Maybe he is different now, too. She watches him take a sip. They sit on the love seat. Every time he leans forward to get a sip of his drink, their knees touch. She wonders if he is making this happen, if he keeps putting the glass farther and farther away from him on the table so he can touch her. It’s like Matt to appear so casual, so effortless, but as his wife, she is the only one who knows how much time and effort he puts into appearing relaxed and easygoing. He does breathing exercises in the morning so he can face the day. He does eighteen drafts of his lecture so it can sound off the cuff. He looks in the mirror and says, Okay, here we go.

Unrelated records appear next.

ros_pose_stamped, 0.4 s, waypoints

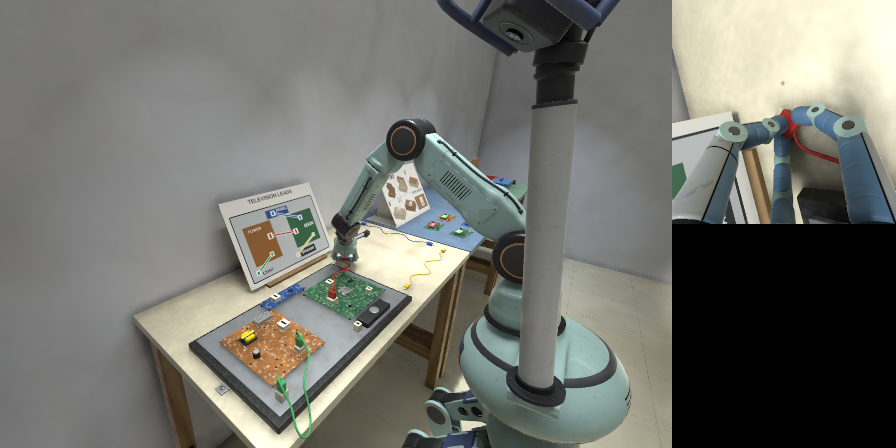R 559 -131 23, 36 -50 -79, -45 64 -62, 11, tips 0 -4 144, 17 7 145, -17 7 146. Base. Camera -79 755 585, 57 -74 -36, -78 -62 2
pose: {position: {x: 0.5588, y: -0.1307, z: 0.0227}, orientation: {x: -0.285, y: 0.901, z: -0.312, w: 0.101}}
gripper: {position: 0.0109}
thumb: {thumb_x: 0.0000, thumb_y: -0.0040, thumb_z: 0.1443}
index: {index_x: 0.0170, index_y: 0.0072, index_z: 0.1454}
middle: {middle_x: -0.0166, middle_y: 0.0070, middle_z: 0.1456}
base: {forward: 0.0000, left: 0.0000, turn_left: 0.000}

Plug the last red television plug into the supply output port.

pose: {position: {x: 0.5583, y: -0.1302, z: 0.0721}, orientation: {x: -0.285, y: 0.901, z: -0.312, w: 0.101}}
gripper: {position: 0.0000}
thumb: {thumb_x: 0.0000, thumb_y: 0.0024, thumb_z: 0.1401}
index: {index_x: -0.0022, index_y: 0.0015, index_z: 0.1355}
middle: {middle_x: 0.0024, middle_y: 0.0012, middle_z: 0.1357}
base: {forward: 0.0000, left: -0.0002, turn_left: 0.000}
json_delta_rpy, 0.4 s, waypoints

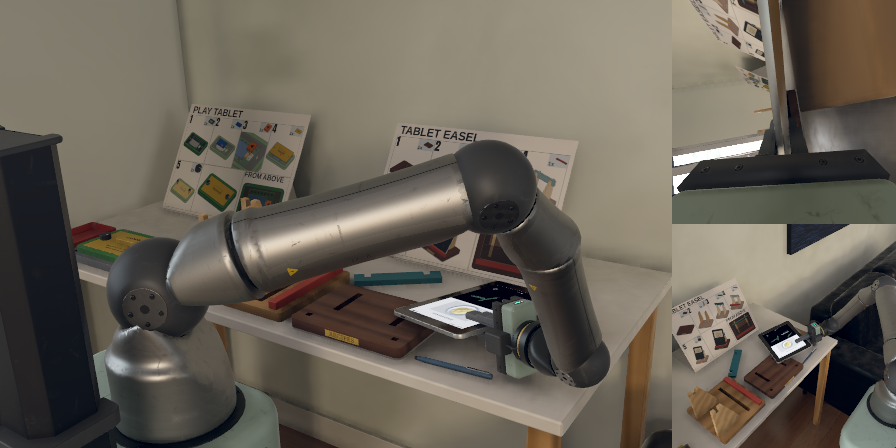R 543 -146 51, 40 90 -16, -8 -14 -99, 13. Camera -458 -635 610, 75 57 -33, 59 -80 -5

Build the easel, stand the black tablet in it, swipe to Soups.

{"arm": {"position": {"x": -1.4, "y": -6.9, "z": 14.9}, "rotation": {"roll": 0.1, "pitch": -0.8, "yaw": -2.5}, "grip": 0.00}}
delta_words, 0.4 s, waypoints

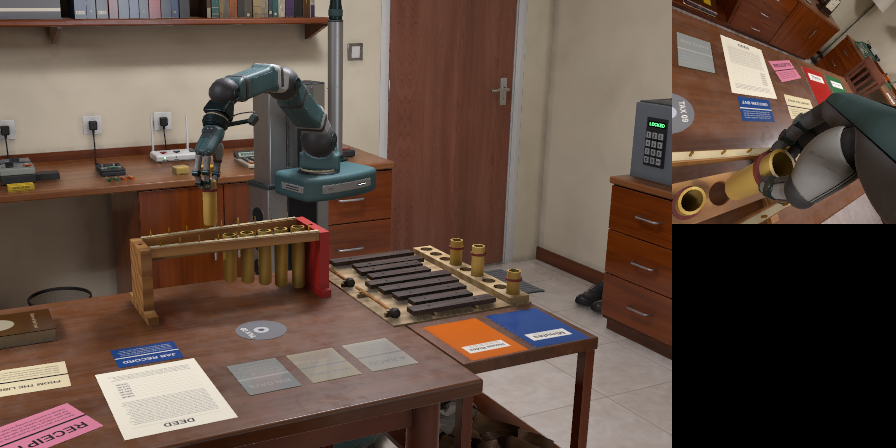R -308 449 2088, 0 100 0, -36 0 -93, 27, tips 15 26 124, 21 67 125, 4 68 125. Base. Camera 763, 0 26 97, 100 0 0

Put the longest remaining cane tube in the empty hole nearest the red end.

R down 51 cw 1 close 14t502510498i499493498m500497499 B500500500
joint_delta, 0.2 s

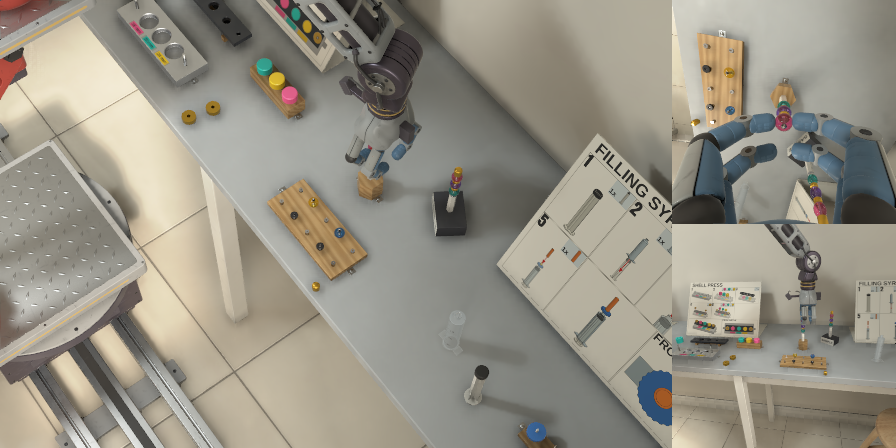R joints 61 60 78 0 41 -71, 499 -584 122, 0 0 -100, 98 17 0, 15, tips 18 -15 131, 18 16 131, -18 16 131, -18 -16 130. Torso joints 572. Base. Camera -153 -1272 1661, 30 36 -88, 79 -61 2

“Bob is utterly dumbfounded that you took off,” he says. “The whole department is truly worried about you.”

“They should be.”

“They are.”

“Good,” she says. “They didn’t worry about me enough.”

“I know.”

The more her husband speaks about their life, the more it reminds her he was her husband. He is Matt, who got her a beer on the first date. Matt who wrote her letters from Edgar Allan Poe’s desk that month he was in Baltimore. Matt, whose brother used to bury him in the sand and put breadcrumbs around his head for the seagulls. She puts down her drink, reclines, and knows it’s him, and yet she stares at her husband like he’s someone she’s looking at from very far away. He has gained a little weight, now puffier in the cheeks. But it’s not just that. He is someone who has fucked Mia now. He parts his hair on the other side. He wears a shirt he must have bought after the divorce. And this all weirdly makes her want to touch him. Like this is really her fantasy now—her husband is a total stranger.

“Remember the eclipse, when I proposed?” he asks.

She nods. They were staring at the sky then, too. She listens to the fireworks in the distance. She feels that same feeling she had when they watched the eclipse, that same intense desire to make it meaningful, turn it into a metaphor. But she can’t quite make it work: The fireworks are the opposite of an eclipse, man-made light bursting open into a dark sky. She doesn’t know what it means.

He kisses her, and it makes her cry.

“I love you, Phoebe,” he says. “I’ve loved you since the first second we spoke.”

She hears the wedding people outside. She hears the fireworks in the distance. She feels the wedding going on without her. She knows that life, real life, is waiting for her on the beach. Yet in here, it is warm. Here is her husband.

He has learned a new way to kiss with Mia. He uses too much tongue. But when she turns away, he rubs his finger down her back. She can feel how he is ready to worship her in this moment if she lets him. She can see the whole thing, how he will spread her legs, how he will enter her, how good it will feel to touch this total stranger, even before it happens. It makes her feel excited and sick all at once. It feels like the worst part of her that wants him. But it has been so long.